Pagan Prayer Beads

Since the rosary is a prayer ritual dedicated to the Blessed Mother, it has been a no-brainer to former Catholics to redefine either the rosary itself or similar concepts of prayers to the Goddess using prayer beads.

Repetition was the earliest from of prayer. And prayer beads (or ropes) have not been exclusive to Catholics, many religions have used prayer beads. Many numbers of beads have been used in these including 150, 100, 81, 50 or 33 beads.

Tibetan Malas (Buddhist, Hindu) prayer beads usually number 108 but can be as many as 111, the Bahai use 95, 72 for Greeks and Cabalists and Islam uses 99.

Some Pagan prayer beads are dedicated to the three faces of the goddess, maiden, mother and crone. The number of beads varies but one favorite is three sets of 13 (which totals 39 which, when worked out in numerology to equal 3+9=12 which then reduces to 1+2= 3 – 3 being the number of the triple goddess.) Plus thirteen is the traditional number of a coven.

The most common colors for the Triple Goddess prayer beads are 13 white (or crystal) beads (maiden), 13 red beads (mother) and 13 black beads (crone). Prayers or chants are then repeated on each bead appropriate to that aspect of the goddess. Some put 3 large silver beads between each set of 13 beads and these can be used to meditate on some aspect of the goddess (often smaller separator beads are used to separate the larger beads and not used for prayer). Often the ends of the strand are tied together where an appropriate pendant or tassel is tied on the end.

There are beautiful ones made of 3 sets of 13 blue or purple prayer beds with white pearls used as separators and 3 crystal beads between those as meditations beads. For one color strands…this combination of a color, pearls or silver beads has endless variations. One can make them dedicated to one of the elements, choose birthstones or simply make it out of crystal beads.

There is a 13 bead +3 type of prayer string dedicated to the phases of the moon. The colors chosen were crystal for the First Crescent (Maiden), white for the Bright Moon (Mother) and black for the Dark Moon (Crone). It ends with a silky black tassel and is quite striking in its simplicity.

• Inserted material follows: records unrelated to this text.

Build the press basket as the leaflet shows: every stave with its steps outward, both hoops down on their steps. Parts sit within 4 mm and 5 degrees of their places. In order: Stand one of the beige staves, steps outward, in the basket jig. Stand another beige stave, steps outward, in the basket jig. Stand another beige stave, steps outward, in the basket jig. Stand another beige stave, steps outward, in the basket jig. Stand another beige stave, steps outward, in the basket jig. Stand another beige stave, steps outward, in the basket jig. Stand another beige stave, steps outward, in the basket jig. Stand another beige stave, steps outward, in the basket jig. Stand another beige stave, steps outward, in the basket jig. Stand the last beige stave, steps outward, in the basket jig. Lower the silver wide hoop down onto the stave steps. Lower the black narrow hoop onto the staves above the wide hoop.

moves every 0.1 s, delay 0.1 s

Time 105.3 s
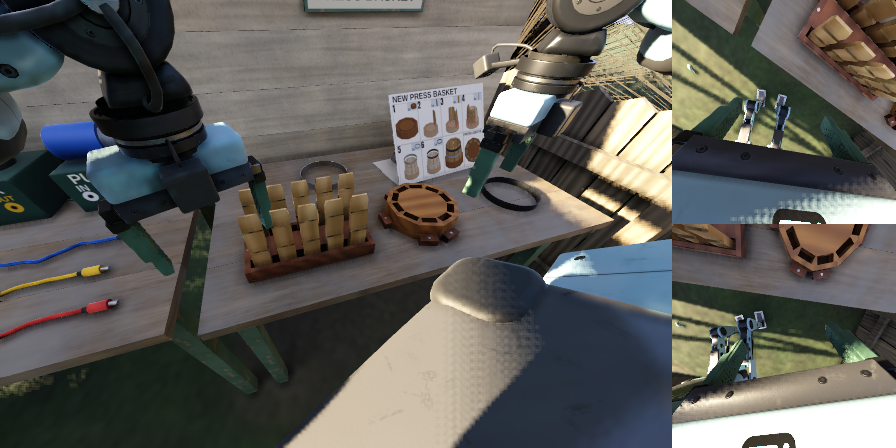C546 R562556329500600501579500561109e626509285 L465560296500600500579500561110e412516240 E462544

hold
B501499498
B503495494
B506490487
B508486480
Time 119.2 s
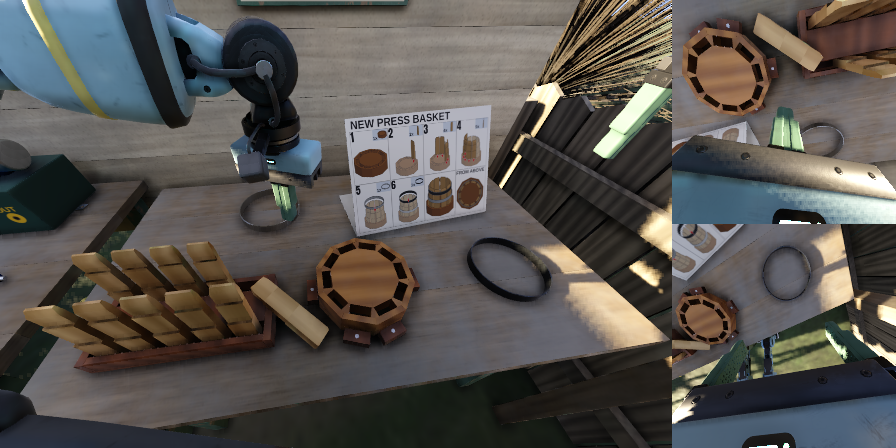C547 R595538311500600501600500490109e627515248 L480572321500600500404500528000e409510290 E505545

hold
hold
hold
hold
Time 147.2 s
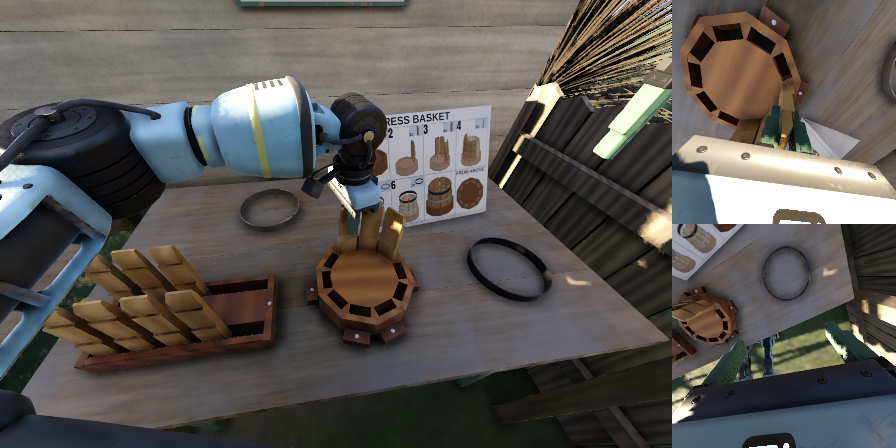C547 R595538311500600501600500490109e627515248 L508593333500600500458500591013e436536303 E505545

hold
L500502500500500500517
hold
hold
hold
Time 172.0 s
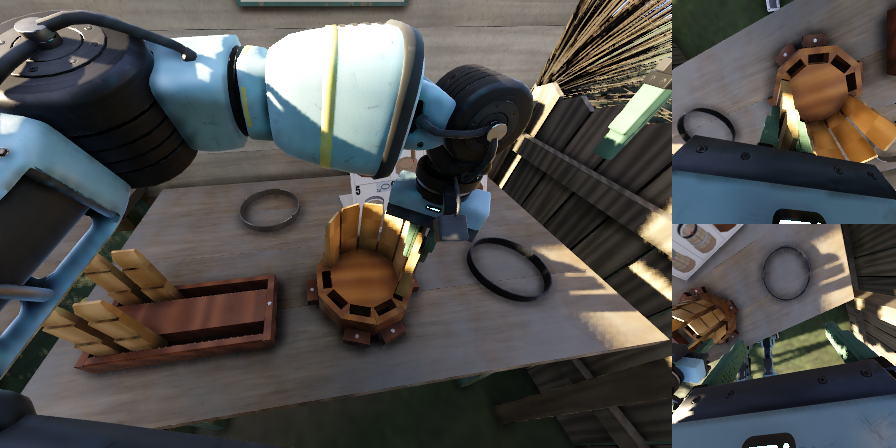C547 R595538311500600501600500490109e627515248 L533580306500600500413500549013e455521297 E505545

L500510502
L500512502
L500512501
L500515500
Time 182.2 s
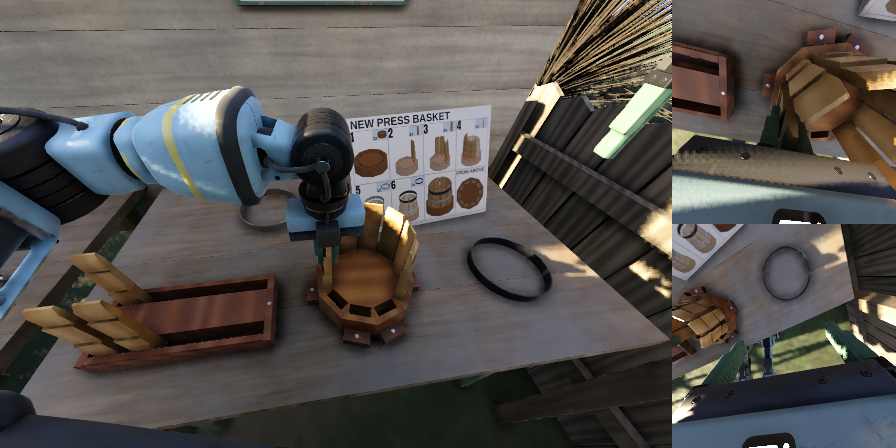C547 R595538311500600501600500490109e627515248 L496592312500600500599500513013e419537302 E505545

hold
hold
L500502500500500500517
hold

There are also expensive and breathtakingly beautiful sets in the three favorite colors of amber, 13 amber (gold colored for the maiden), 13 cherry or cognac (for the mother), and 13 green (for the crone) with small pearls used as separators and large Jet beads for the meditation beads. Amber and Jet are the traditional stones of a Wiccan High Priestess (who follows the tradition of having no metal in circle.) Amber, pearl and jet are all organic stones. Amber is fossilized tree sap, pearls are oyster excretions around sand, and jet is fossilized trees. The pendant was a large piece of green amber.

When making your own prayer beads you may chose not to use the standard white, red, black colors. Be creative and choose colors that may be more personal to you and possibly even to your training or degree if a priest or priestess.

There are two great earth representatives of the Goddess being the earth and the sea. You can associate the colors green with earth and blue with the ocean. Use white for the sky representation of the goddess – the moon. So, white for the maiden (also the color of so many maiden goddesses representing the full moon), blue for the mother (the ocean which gave birth to all life) and green for the matron (crone) also the color of north, death, the ancestors and sage wisdom. Your choice for the beads may include snow quartz, sodalite and malachite.

You can decide what colors and prayers are most appropriate for you, using those symbols and words that evoke the most sincere or focused attention on the goddess as you see her…which is the primary purpose of Pagan Prayer Beads after all.


One thought on “Pagan Prayer Beads

  1. I was so glad to read your blog tonight. I make a wide selection of Pagan Prayer Beads (Rosaries or Eternity Chains) and I’m always looking for kindred spirits. Glad to see you here on WordPrss also.